There are some other things you could try. OPTIMIZE TABLE may help you but take less time, but I doubt it. I think internally it's implemented as a dump/reload, at least on the InnoDB side.
I have a table with about 35 million rows. each has about 35 integer values and one time value (last updated)
The table has two indexes
primary - uses two integer values from the table columns
Secondary - uses the 1st integer from the primary + another integer value.
I would like to delete old records (about 20 millions of them) according to the date field.
What is the fastest way:
1. Delete as is according the the date field?
2. Create another index by date and then delete by date.
There will be one time deletion of large portion of the data and then incremental weekly deletion of much smaller parts.
Is there another way to do it more efficiently?
it might be quicker to create a new table containing the rows you want to keep, drop the old table and then rename the new table
For weekly deletions an index on date field would speed things up.
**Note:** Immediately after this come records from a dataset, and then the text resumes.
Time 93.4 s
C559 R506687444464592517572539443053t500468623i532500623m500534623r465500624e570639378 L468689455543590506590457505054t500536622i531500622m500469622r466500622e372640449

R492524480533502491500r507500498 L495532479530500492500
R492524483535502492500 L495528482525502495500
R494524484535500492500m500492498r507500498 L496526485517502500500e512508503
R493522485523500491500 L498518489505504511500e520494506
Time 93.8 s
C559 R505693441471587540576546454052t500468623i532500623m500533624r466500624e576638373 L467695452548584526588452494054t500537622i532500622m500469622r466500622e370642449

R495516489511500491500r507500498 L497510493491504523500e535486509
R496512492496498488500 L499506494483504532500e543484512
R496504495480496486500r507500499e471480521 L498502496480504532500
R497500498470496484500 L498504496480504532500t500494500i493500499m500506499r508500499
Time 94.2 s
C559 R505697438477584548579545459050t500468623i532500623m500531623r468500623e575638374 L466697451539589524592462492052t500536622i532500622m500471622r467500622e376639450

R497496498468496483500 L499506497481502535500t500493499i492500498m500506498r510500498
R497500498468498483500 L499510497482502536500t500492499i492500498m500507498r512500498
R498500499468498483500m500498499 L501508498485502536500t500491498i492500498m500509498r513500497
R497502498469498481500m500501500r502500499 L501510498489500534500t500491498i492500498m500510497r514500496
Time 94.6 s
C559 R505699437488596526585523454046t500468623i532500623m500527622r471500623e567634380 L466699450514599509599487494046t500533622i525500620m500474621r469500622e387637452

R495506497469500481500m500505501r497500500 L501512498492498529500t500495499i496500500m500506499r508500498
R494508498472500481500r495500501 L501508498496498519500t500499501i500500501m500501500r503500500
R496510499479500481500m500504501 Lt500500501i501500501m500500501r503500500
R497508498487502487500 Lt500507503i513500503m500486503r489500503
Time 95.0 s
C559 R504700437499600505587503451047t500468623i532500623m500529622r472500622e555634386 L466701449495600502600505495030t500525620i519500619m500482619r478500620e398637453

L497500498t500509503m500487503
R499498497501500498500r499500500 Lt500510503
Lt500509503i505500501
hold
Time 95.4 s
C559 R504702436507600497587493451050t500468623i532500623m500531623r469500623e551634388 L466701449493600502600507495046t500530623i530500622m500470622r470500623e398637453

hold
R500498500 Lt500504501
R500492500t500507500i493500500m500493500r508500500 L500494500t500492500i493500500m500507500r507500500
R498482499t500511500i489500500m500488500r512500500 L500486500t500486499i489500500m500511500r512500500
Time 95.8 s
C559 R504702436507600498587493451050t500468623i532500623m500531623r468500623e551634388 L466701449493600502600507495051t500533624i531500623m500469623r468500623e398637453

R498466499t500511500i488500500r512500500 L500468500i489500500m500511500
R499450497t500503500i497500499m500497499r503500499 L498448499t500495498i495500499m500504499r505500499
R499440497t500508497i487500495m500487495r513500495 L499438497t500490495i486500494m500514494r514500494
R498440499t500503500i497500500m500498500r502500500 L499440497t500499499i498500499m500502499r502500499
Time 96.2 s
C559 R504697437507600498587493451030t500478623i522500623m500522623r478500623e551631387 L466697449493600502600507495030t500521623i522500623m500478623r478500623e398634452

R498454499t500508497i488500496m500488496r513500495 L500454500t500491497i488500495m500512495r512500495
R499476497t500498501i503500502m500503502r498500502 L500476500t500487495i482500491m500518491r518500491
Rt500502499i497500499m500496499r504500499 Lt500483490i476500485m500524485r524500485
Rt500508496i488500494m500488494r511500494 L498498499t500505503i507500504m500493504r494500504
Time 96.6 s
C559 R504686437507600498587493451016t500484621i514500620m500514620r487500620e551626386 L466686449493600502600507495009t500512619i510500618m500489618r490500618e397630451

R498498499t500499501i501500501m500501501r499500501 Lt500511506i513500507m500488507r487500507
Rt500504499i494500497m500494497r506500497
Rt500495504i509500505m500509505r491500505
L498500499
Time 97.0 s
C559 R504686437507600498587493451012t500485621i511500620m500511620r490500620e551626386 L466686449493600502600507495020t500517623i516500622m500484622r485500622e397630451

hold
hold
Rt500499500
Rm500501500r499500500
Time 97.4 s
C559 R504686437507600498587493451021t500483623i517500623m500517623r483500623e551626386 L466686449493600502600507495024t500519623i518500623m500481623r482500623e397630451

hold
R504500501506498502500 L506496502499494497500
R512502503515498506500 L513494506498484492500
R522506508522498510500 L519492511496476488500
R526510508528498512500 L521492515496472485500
Fastest (but not easiest) - i think - is to keep your records segmented into multiple
tables based on date, e.g. given week, and then have a union table of all those tables for the regular queries across the whole thing (so your queries would be unaltered). You would each week, create new tables and redefine the union table.
When you wish to drop old records, you simply recreate the union table to leave the records in the old tables out, and then drop those left out (remember to truncate before you drop depending on you filesystem). This is probably the fastest way to get there with MySQL.
A mess to manage though :)